Tuesday, March 9, 2010

Are North Country airports taking next big step?

By Melissa Erny
Airports around the world are adding more and more security by placing new devices called full body scanners into action. International airports have become a main location for the technology, but it is still uncertain whether local airports – Plattsburgh International Airport, Albany International Airport and Burlington International Airport – will be getting the technology.
The Transportation Security Administration placed 150 of these new scanners into airports across the United States at the beginning of 2010 because of the attempted Christmas Day attack that occurred on a flight to Detroit. The TSA says that the technology can catch things a metal detector misses and would be able to replace pat-down searches. At the end of January, they announced 300 more of these scanners would be purchased and distributed, but had no comment on where they would be going.
Thomas Long, manager of the Plattsburgh International Airport, would not comment as to whether or not he knew if any of these full body scanners coming to his airport. Similar walls were put into place by management at the Albany International Airport, Burlington International Airport and the Burlington division of the TSA, blocking any information saying if scanners will be coming to the North Country region in the near future. “We cannot make a comment at this time,” a representative from the Burlington TSA said when asked to be interviewed on the matter. He said the only information available on the scanners can be found on the national TSA website, http://www.tsa.gov.
There is still some hope for those in the area who want full body scanners to secure their travel and willing to drive about 70 miles to get it. In Montreal’s January 22 newspaper, The Gazette, Mathieu Larocque, a spokesman for the Canadian Air Transport Security Authority, announced that they are in the process of putting 11 full body scanners in the Montreal International Airport. The timeline is still unclear for when they will be up and running, but Larocque says they hope these scanners will be ready come this spring.

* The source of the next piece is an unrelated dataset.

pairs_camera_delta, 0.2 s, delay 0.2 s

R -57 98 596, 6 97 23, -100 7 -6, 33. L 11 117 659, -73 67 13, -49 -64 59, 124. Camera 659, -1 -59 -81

Full body scanners are backscatter machines that use millimeter waves to take a 3D X-ray image of their body. Passengers step into it one at a time with their hands over their heads, fingertips touching, while it scans the image. The idea is for them to replace metal detectors and physical pat-downs.
Before the Christmas Day terrorist attempt, the amount that the images revealed and who was viewing them concerned many people and was a major reason for why more were not already in place.

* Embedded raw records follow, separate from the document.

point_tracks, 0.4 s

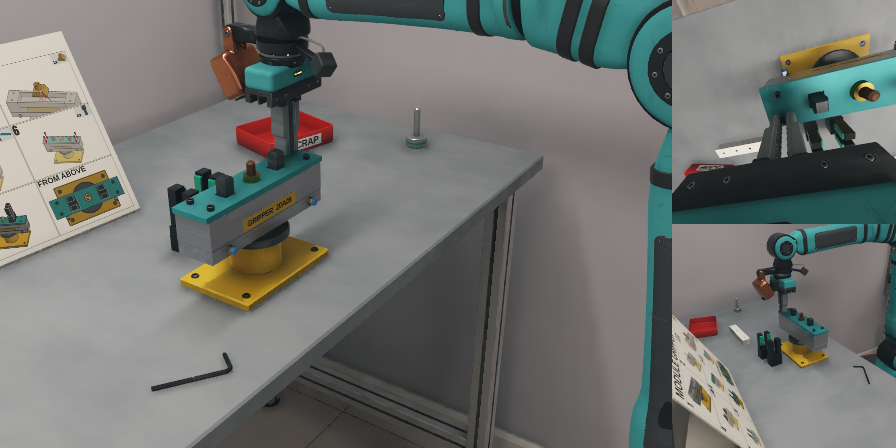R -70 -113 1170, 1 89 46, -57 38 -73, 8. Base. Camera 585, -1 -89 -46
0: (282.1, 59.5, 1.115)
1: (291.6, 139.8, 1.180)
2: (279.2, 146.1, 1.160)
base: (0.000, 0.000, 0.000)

For those worried about what an image reveals, the new technology has developed so that scans blur the passenger’s face and he or she appears to be no more than a chalk outline. It focuses mainly on areas where items are frequently concealed. They reveal items that metal detectors cannot, like plastic or chemical explosives and nonmetallic weapons hidden in pockets or strapped to a person’s body. Machines can also show guns, knives and other metallic objects that metal detectors catch.
The process takes two different security guards; one assisting the passenger and running the machine, and one closed in a walled off room where they can only see the image and not the person. The guard viewing the images cannot take a cell phone or camera in with him and images are not saved or able to print. When the screen guard notices something unusual, he alerts the guard assisting the passenger to check them further.

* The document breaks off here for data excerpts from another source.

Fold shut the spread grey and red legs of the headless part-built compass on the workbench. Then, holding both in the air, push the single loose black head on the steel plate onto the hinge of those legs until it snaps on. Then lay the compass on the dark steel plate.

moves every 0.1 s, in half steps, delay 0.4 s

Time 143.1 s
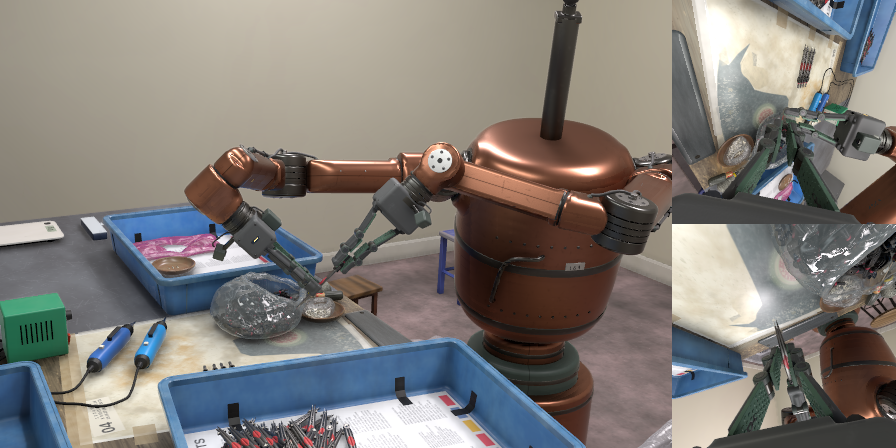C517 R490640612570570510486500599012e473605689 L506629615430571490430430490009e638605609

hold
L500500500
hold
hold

Unfortunately, the technology still takes around 15 seconds to scan one passenger, making it slower than using metal detectors. Though the TSA insists that in some instances the technology is actually faster. For persons who would usually have to go through a metal detector multiple times due to some medical devices, they would only have to go through the full body scanner once.
According to the TSA, the millimeter wave technology these scanners use is less than what you are exposed to while using a cell phone. The backscatter machines used also pose no threat to a person’s health. The X-ray technology is equivalent to what someone gets from riding on a plane for two minutes, says the TSA.
Physical pat-downs are still offered for anyone who is still unsure or afraid of the technology.

1 comment:

  1. Well it's about time. We need this technology. Terrorists are getting smarter and more technologically advanced, well then so must we. One question i have that is unclear. Does the scanner check your prints as it scans, inquiry is because of the posture described (fingertips touching). In summery, we need all the protection we can get, to see innocent people are protected from the malicious few. Informative article.